The foundations of geometric formulation of Newton's axioms On Professor Frederic P. Schuller's Lecture about General relativity, where you can access it through this link: https://www.youtube.com/watch?v=IBlCu1zgD4Y, he clamed Newton's axioms can be converted into 3 mathematical axioms. However I don't understand how they are connected.
Definition: A Newtonian spacetime is a quintuple $(M,O,A,∇,t)$ where $(M,O,A,∇)$ is a differentiable manifold with a torsion free connection, and $t\in C^\infty$M is a smooth function such that $(dt)_p\neq 0$ and $\nabla(dt)=0$.
He claimed that 
"There is an absolute space" can be written as $(dt)_p\neq 0$. And "Absolute time flows uniformly" can be written as $\nabla(dt)=0$ everywhere. How should I understand these restriction?
 A: Did you find the answer to your question? 
The second one $\nabla(dt)=0$ implies that the $\Gamma^0_{ab}=0$. Using Newton's second law $$\nabla_{v_x} v_x=\frac{F}{m}$$ and the fact that the force field $F$ is spatial i.e. $dt(F)=0$, leads to a linear equation in absolute time $t$ and the parameter $\lambda$ that parameterizes the worldline. I think this is what he meant by time flows uniformly.

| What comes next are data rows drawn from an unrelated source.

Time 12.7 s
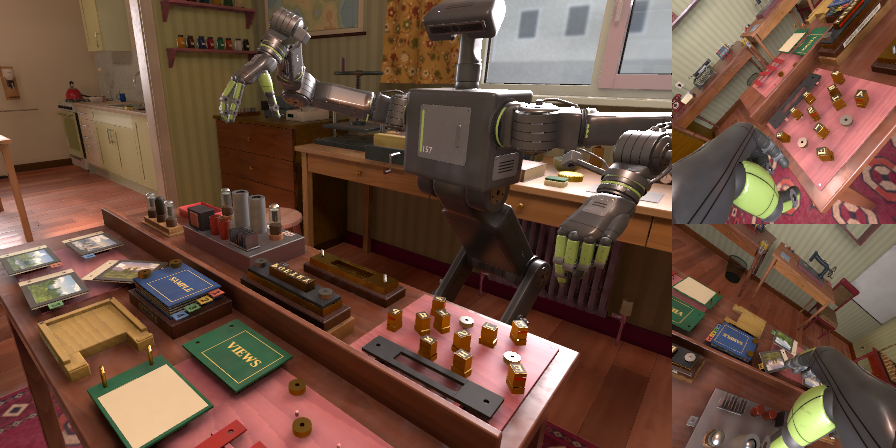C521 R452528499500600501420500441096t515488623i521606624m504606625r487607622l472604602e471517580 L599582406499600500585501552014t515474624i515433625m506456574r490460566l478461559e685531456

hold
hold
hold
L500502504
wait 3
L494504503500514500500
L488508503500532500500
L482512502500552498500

The first one I'm not so sure, $(dt)_p= 0$ implies that the time component of every vector (here you may imagine a vector as velocity at point $p$ on the curve $\gamma(\lambda)$ at $\gamma(\lambda_0)=p$) is zero. "Intuitively" this means that there is a point $p\in M$ such that all the curves passing through $p$ have no velocity component in time direction implying there exists segments on the curve $\gamma$ where time is constant as a function of the parameter $\lambda$ contradicting our previous assumption. I don't know why he refers to this as "There is an absolute space".

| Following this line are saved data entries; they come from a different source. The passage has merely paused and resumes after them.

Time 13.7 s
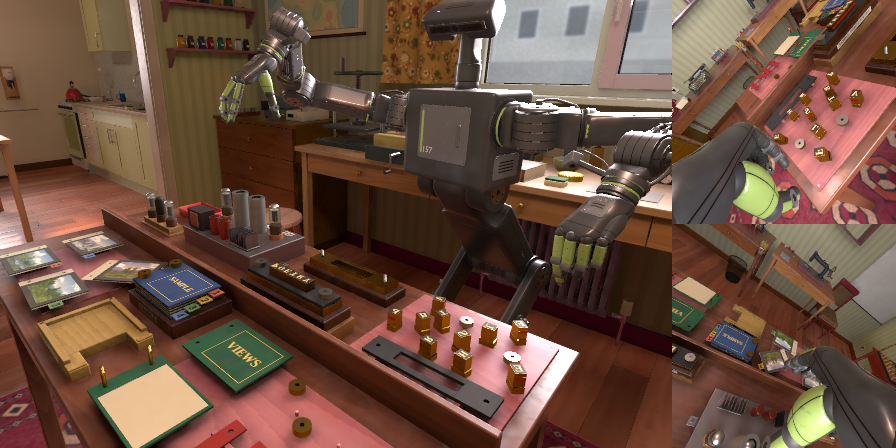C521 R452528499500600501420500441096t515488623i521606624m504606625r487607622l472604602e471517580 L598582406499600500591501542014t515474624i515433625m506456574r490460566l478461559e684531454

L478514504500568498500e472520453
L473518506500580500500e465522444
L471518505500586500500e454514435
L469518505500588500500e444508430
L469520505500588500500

Please let me know if you have a better explanation.
A: I think I sort of understand the $\nabla (dt)$ condition.
Suppose we have a room and consider any point in the room, in the Newtonian case, it must be that if you kept a clock at each point, then , say if $x$ seconds passed on one clock, in all other clock that same time interval should pass.

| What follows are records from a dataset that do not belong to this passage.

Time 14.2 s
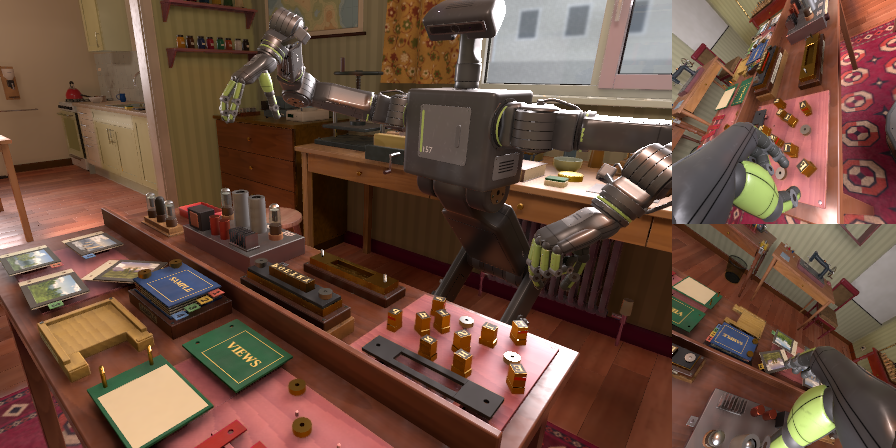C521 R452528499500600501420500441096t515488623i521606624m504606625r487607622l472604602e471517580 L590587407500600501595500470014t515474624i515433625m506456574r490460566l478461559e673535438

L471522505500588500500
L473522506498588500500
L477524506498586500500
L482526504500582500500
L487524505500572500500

I am not quite sure how one would interpret the equation when talking about how the time one form changes when we take covariant derivative in the time basis direction...
A: $\nabla (dt) = 0$, means that given all clocks are synchronized, there's no time flow gradient going from point to point in system, or in other words :
$$ \frac {\partial (\Delta t)}{\partial x} + \frac {\partial (\Delta t)}{\partial y} + \frac {\partial (\Delta t)}{\partial z} = 0 $$
This means that time flow is absolute in Newtonian axioms,- it does not depend on points relative speed difference (otherwise, special relativity), nor on gravitational field potential difference between the points being analyzed (otherwise, general relativity).